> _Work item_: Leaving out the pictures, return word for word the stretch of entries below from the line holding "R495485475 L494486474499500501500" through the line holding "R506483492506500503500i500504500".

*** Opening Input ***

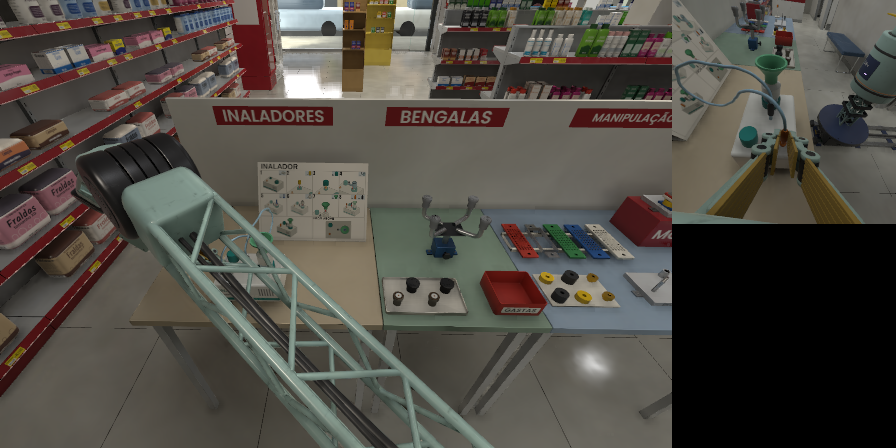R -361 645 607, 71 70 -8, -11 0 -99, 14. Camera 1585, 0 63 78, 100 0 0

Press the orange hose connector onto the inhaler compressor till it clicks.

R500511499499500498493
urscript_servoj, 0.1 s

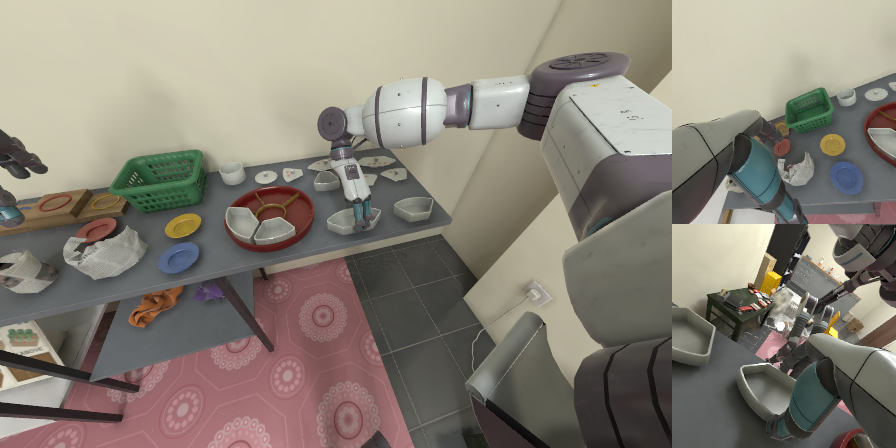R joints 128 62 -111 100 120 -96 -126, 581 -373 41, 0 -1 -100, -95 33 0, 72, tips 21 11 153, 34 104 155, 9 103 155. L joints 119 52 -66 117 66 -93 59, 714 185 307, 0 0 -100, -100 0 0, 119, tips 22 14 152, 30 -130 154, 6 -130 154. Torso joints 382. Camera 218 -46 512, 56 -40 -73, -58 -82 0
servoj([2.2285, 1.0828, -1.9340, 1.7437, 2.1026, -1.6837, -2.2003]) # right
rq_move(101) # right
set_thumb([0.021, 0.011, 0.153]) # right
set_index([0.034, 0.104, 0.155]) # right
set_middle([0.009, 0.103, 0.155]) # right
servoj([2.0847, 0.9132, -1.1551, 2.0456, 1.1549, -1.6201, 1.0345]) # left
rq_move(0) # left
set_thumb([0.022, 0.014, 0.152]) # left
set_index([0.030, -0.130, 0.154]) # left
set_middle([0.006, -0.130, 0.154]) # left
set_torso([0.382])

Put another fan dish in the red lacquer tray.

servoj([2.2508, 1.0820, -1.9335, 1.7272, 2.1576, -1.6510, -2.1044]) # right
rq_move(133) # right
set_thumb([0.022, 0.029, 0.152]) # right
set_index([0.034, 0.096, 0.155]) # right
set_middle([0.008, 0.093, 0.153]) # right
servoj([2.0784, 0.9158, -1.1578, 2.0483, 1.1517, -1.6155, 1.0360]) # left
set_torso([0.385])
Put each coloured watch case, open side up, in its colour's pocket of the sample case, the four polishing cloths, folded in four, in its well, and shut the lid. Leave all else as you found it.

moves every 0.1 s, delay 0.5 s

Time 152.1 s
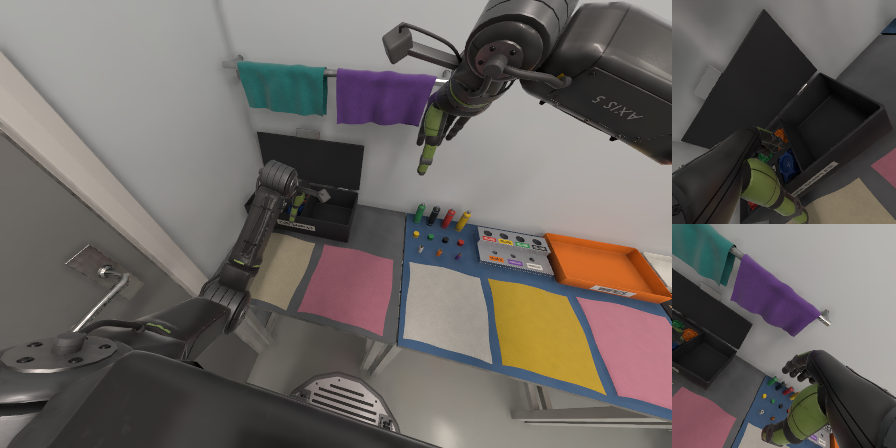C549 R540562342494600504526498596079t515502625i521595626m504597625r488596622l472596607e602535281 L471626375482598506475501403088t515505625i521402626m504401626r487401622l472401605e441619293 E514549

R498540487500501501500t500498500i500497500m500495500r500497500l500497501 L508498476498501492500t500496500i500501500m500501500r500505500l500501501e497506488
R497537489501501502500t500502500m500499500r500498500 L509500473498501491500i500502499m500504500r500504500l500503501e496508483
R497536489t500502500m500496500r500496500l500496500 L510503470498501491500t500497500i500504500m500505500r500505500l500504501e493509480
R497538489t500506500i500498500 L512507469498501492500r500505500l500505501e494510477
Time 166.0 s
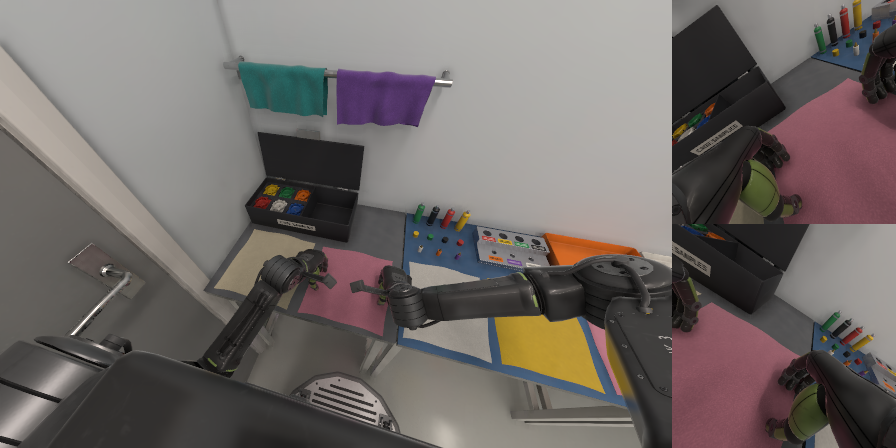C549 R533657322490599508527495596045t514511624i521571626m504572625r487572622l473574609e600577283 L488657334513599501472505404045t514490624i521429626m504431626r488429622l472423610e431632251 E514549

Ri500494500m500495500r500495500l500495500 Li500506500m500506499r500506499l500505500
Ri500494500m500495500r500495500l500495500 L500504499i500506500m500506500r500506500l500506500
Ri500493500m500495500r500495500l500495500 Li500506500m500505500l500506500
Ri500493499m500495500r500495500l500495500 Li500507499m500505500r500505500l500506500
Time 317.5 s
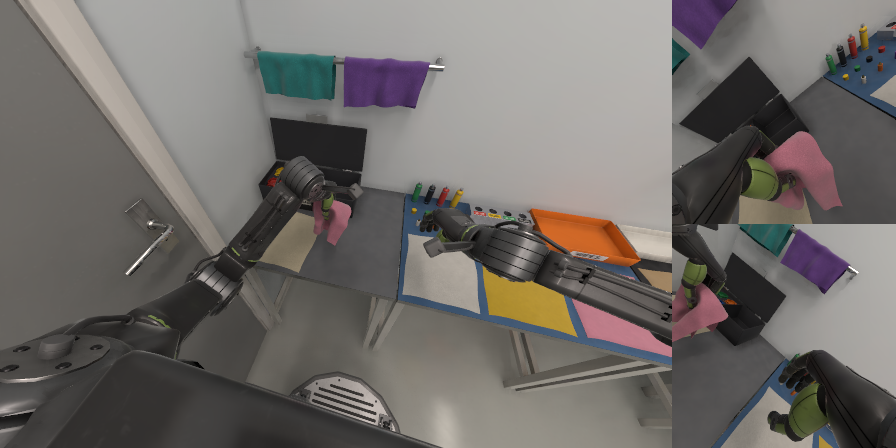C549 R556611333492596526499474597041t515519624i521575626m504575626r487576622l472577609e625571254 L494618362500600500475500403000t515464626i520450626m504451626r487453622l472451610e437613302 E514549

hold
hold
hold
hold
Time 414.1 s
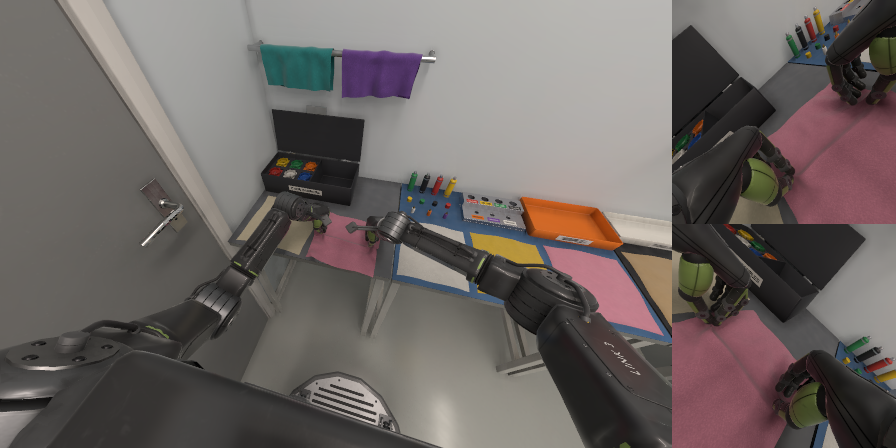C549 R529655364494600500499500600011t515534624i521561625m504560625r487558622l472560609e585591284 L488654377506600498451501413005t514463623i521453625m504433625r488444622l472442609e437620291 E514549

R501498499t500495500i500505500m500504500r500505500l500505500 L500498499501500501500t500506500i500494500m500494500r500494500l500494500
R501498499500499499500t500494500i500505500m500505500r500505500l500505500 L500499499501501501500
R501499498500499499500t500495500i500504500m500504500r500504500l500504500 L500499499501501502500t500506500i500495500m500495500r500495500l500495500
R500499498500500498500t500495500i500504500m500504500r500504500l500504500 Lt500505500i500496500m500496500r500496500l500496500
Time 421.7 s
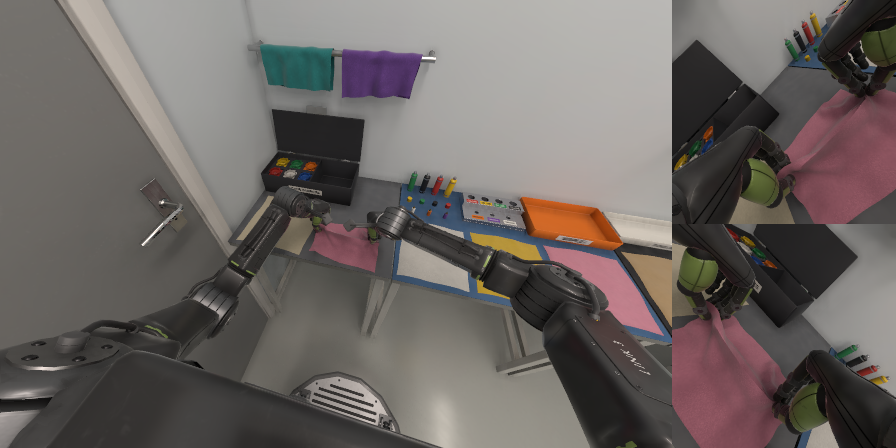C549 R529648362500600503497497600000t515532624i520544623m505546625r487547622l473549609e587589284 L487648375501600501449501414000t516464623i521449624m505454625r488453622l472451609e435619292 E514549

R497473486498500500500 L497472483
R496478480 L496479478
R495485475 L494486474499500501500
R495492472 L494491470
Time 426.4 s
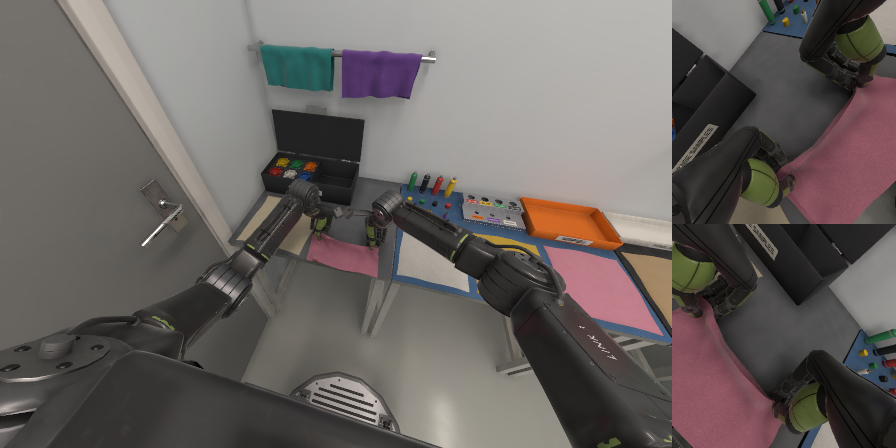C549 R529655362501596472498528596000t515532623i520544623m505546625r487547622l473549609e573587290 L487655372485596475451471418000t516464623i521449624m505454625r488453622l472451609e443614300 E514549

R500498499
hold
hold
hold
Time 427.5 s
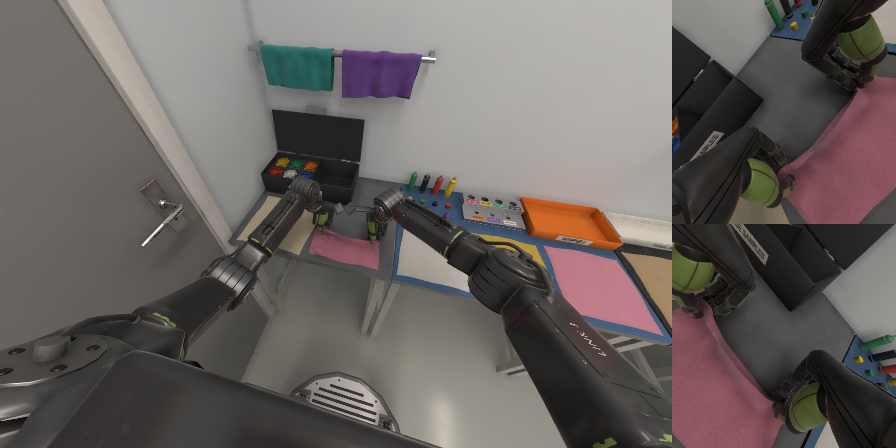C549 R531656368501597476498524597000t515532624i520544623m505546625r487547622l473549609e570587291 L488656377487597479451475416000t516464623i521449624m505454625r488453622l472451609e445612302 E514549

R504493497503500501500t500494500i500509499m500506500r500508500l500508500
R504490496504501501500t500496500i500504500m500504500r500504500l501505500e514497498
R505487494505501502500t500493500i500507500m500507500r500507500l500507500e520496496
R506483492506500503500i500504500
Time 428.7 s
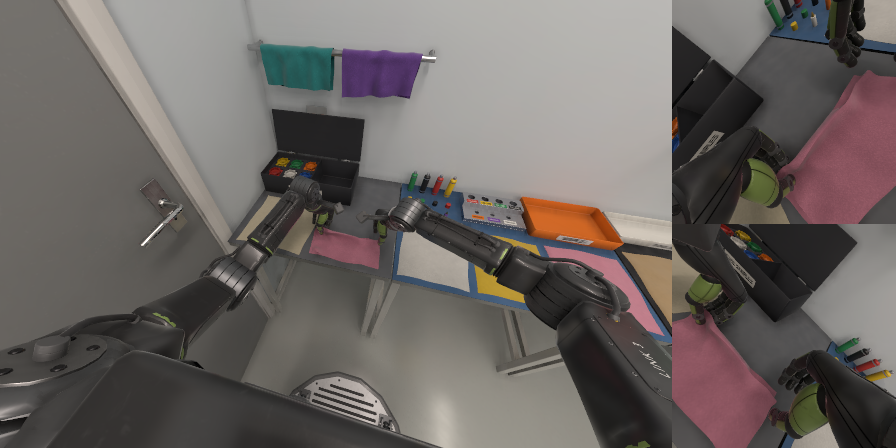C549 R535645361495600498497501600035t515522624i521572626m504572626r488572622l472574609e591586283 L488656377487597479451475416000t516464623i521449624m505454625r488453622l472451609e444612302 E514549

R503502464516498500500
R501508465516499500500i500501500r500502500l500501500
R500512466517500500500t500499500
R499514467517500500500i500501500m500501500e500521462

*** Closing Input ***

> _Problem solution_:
R495485475 L494486474499500501500
R495492472 L494491470
Time 426.4 s
C549 R529655362501596472498528596000t515532623i520544623m505546625r487547622l473549609e573587290 L487655372485596475451471418000t516464623i521449624m505454625r488453622l472451609e443614300 E514549

R500498499
hold
hold
hold
Time 427.5 s
C549 R531656368501597476498524597000t515532624i520544623m505546625r487547622l473549609e570587291 L488656377487597479451475416000t516464623i521449624m505454625r488453622l472451609e445612302 E514549

R504493497503500501500t500494500i500509499m500506500r500508500l500508500
R504490496504501501500t500496500i500504500m500504500r500504500l501505500e514497498
R505487494505501502500t500493500i500507500m500507500r500507500l500507500e520496496
R506483492506500503500i500504500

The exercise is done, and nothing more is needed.